Die Ergebnisse dieser Studie deuten darauf hin, dass Menschen mit einer ausgeprägteren vermeidenden Bindung weniger Interesse an Sex haben, um Intimität zu vermeiden, während Menschen mit einer ängstlichen Bindung Sex für mehr Nähe oder Trost nutzen.

Andere Studien unterstützen diese Idee ebenfalls und schlagen vor, dass die vermeidende Bindung mit Intimitätsproblemen und Selbstgenügsamkeitsverhalten zusammenhängt, was zu sexuellen Problemen in der Beziehung und geringerem sexuellen Verlangen führt. Deshalb sind Menschen mit dieser Bindungsform möglicherweise stärker von Masturbation und Pornografie abhängig.

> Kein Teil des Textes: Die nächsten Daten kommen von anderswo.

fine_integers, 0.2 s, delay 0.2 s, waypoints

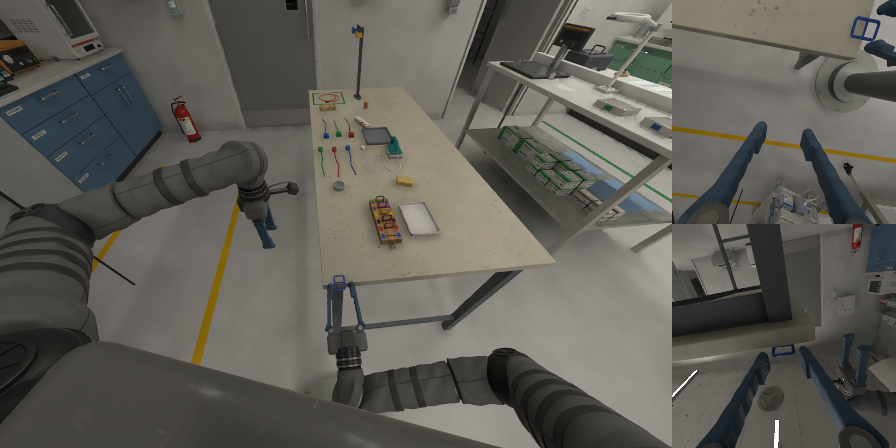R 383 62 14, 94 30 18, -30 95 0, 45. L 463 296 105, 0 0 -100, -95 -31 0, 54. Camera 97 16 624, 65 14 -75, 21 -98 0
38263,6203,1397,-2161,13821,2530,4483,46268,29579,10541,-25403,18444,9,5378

Personen mit einem ängstlichen Bindungsstil hängen von der Bestätigung ihres Partners oder ihrer Partnerin ab, da sie ein starkes Bedürfnis nach Anerkennung haben. Sie haben deshalb oft mehr sexuelles Verlangen, um dieses Bedürfnis zu stillen. Menschen mit vermeidender und ängstlicher Bindung können also Probleme in sexuellen Beziehungen haben.

Menschen mit einem sicheren Bindungsstil

Sie wissen, dass jeder andere Perspektiven und Grenzen hat, deshalb neigen sie dazu, ihren Instinkten zu vertrauen und mit dem Sexualtrieb selbstbewusster umzugehen. So können sie weniger oder mehr sexuelles Verlangen entwickeln, indem sie ihre eigenen Absichten und die ihres Partners oder ihrer Partnerin berücksichtigen.

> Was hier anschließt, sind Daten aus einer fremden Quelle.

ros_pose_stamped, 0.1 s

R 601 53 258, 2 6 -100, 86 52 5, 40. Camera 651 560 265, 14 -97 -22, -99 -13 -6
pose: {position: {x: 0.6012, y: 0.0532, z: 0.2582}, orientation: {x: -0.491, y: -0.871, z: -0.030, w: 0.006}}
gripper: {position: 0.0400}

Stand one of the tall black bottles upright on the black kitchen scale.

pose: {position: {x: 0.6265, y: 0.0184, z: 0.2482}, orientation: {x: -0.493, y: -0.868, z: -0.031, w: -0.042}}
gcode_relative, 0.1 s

Paar im Bett - Sexualtrieb
Sicher gebundene Menschen entwickeln ihr sexuelles Verlangen, indem sie sich selbst, aber auch andere berücksichtigen.

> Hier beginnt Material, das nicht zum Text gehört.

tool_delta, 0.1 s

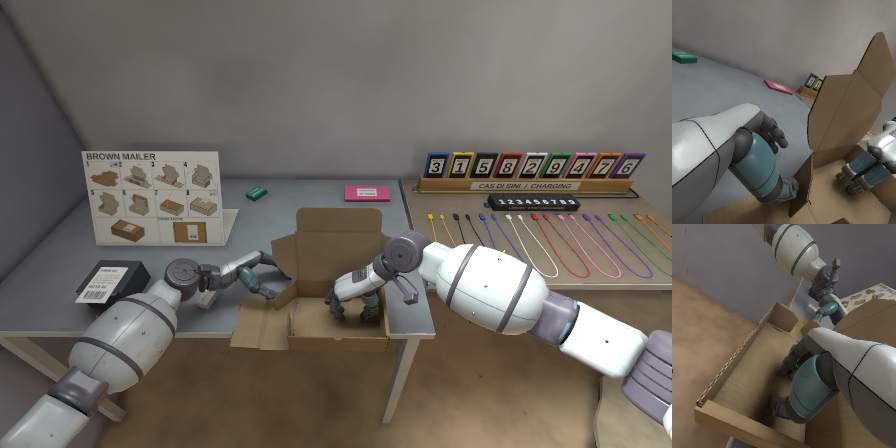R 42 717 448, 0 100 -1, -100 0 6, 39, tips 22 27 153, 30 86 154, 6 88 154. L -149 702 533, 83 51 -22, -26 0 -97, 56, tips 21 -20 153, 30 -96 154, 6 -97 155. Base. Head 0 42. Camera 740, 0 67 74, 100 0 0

Bindung und Sexualtrieb: ein gesunder Weg

Wenn wir behaupten, dass Bindungsmuster, die wir in der Kindheit zu unserer primären Bezugsperson entwickeln, unser sexuelles Verlangen bestimmt, kann das den Eindruck erwecken, dass wir dadurch dazu bestimmt sind, toxische oder ungesunde Beziehungen einzugehen. Das ist jedoch nicht immer der Fall.

Die gute Nachricht ist, dass wir Möglichkeiten haben, mit denen wir auf diese potenzielle Beziehung reagieren können. Einige davon sind:

  • Gefühlsmanagement. Wenn du eher vermeidend bist, kann es hilfreich sein, die Intensität der Gefühle zu steigern. Bei Ängstlichkeit ist es besser, die emotionale Intensität zurückzuschrauben.
  • Impulsivitätskontrolle. Lerne, mit dem Handeln zu warten und innezuhalten, bevor du Sex initiierst oder ihm zustimmst.
  • Kommunikation. Stelle Fragen, um die Perspektive und das Verständnis für die Sichtweise der anderen Person zu gewinnen.
  • Emotionen. Trenne deine Emotionen und Wahrnehmungen von denen deines Partners oder deiner Partnerin.

Zusammenfassend lässt sich sagen, dass die Art der Bindung den Sexualtrieb bestimmen kann. Menschen mit unsicherer Bindung haben meist mehr Probleme. Personen mit ängstlichen Bindungsmustern, die sich vor dem Verlassenwerden fürchten, wollen vollständig mit ihrem Partner verschmelzen, was häufig zu einem größeren sexuellen Verlangen führt.

Menschen mit vermeidender Bindung, die sich vor Ablehnung fürchten, haben wiederum oft Schwierigkeiten, ihre Gefühle auszudrücken und deshalb einen schwächer ausgeprägten Sexualtrieb.

Wenn du deinen Bindungstyp kennst, kannst du eventuelle Muster erkennen und sie mit Willenskraft verändern. Selbstkenntnis ist nötig, um gesunde Beziehungen aufzubauen und sowohl die eigenen Bedürfnisse als auch die des Partners oder der Partnerin zu erkennen.